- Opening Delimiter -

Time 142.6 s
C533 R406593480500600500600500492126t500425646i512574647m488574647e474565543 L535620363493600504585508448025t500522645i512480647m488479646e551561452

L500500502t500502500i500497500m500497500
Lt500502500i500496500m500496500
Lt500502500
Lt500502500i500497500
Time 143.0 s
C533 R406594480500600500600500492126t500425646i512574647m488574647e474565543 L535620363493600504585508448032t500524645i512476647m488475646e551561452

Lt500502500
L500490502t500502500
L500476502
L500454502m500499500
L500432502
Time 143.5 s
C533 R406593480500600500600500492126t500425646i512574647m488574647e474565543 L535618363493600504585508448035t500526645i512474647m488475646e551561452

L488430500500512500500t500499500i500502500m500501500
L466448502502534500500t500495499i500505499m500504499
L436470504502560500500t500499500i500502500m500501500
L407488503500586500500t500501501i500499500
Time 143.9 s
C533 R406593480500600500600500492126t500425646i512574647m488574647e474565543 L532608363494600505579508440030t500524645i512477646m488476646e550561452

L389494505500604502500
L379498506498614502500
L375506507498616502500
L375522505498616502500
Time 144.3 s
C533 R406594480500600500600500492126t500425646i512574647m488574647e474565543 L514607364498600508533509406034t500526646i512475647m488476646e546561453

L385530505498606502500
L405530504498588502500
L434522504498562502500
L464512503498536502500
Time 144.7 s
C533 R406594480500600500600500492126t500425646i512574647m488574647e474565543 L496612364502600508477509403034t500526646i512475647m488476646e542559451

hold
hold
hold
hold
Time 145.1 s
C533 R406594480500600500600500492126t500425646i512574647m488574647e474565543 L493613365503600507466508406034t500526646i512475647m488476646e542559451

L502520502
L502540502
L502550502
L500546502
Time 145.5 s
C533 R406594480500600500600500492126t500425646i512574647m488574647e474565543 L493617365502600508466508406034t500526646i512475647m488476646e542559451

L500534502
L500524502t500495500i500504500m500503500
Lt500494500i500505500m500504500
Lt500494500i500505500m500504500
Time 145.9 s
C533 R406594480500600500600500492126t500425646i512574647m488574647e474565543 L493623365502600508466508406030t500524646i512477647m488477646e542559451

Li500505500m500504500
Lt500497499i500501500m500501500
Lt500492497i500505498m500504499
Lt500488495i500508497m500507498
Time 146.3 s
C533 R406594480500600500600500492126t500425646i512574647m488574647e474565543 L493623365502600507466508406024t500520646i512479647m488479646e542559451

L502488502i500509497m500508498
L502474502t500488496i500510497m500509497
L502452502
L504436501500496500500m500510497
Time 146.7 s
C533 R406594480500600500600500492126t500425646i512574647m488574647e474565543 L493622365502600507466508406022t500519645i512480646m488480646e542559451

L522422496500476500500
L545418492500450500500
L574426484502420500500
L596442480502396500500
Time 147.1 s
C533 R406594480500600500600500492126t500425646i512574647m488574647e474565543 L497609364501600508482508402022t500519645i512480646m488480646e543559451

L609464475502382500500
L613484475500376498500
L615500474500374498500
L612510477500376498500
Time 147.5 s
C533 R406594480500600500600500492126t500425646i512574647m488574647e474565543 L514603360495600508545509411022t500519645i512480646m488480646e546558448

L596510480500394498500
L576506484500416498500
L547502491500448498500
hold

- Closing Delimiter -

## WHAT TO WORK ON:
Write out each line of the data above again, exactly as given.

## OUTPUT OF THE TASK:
Time 142.6 s
C533 R406593480500600500600500492126t500425646i512574647m488574647e474565543 L535620363493600504585508448025t500522645i512480647m488479646e551561452

L500500502t500502500i500497500m500497500
Lt500502500i500496500m500496500
Lt500502500
Lt500502500i500497500
Time 143.0 s
C533 R406594480500600500600500492126t500425646i512574647m488574647e474565543 L535620363493600504585508448032t500524645i512476647m488475646e551561452

Lt500502500
L500490502t500502500
L500476502
L500454502m500499500
L500432502
Time 143.5 s
C533 R406593480500600500600500492126t500425646i512574647m488574647e474565543 L535618363493600504585508448035t500526645i512474647m488475646e551561452

L488430500500512500500t500499500i500502500m500501500
L466448502502534500500t500495499i500505499m500504499
L436470504502560500500t500499500i500502500m500501500
L407488503500586500500t500501501i500499500
Time 143.9 s
C533 R406593480500600500600500492126t500425646i512574647m488574647e474565543 L532608363494600505579508440030t500524645i512477646m488476646e550561452

L389494505500604502500
L379498506498614502500
L375506507498616502500
L375522505498616502500
Time 144.3 s
C533 R406594480500600500600500492126t500425646i512574647m488574647e474565543 L514607364498600508533509406034t500526646i512475647m488476646e546561453

L385530505498606502500
L405530504498588502500
L434522504498562502500
L464512503498536502500
Time 144.7 s
C533 R406594480500600500600500492126t500425646i512574647m488574647e474565543 L496612364502600508477509403034t500526646i512475647m488476646e542559451

hold
hold
hold
hold
Time 145.1 s
C533 R406594480500600500600500492126t500425646i512574647m488574647e474565543 L493613365503600507466508406034t500526646i512475647m488476646e542559451

L502520502
L502540502
L502550502
L500546502
Time 145.5 s
C533 R406594480500600500600500492126t500425646i512574647m488574647e474565543 L493617365502600508466508406034t500526646i512475647m488476646e542559451

L500534502
L500524502t500495500i500504500m500503500
Lt500494500i500505500m500504500
Lt500494500i500505500m500504500
Time 145.9 s
C533 R406594480500600500600500492126t500425646i512574647m488574647e474565543 L493623365502600508466508406030t500524646i512477647m488477646e542559451

Li500505500m500504500
Lt500497499i500501500m500501500
Lt500492497i500505498m500504499
Lt500488495i500508497m500507498
Time 146.3 s
C533 R406594480500600500600500492126t500425646i512574647m488574647e474565543 L493623365502600507466508406024t500520646i512479647m488479646e542559451

L502488502i500509497m500508498
L502474502t500488496i500510497m500509497
L502452502
L504436501500496500500m500510497
Time 146.7 s
C533 R406594480500600500600500492126t500425646i512574647m488574647e474565543 L493622365502600507466508406022t500519645i512480646m488480646e542559451

L522422496500476500500
L545418492500450500500
L574426484502420500500
L596442480502396500500
Time 147.1 s
C533 R406594480500600500600500492126t500425646i512574647m488574647e474565543 L497609364501600508482508402022t500519645i512480646m488480646e543559451

L609464475502382500500
L613484475500376498500
L615500474500374498500
L612510477500376498500
Time 147.5 s
C533 R406594480500600500600500492126t500425646i512574647m488574647e474565543 L514603360495600508545509411022t500519645i512480646m488480646e546558448

L596510480500394498500
L576506484500416498500
L547502491500448498500
hold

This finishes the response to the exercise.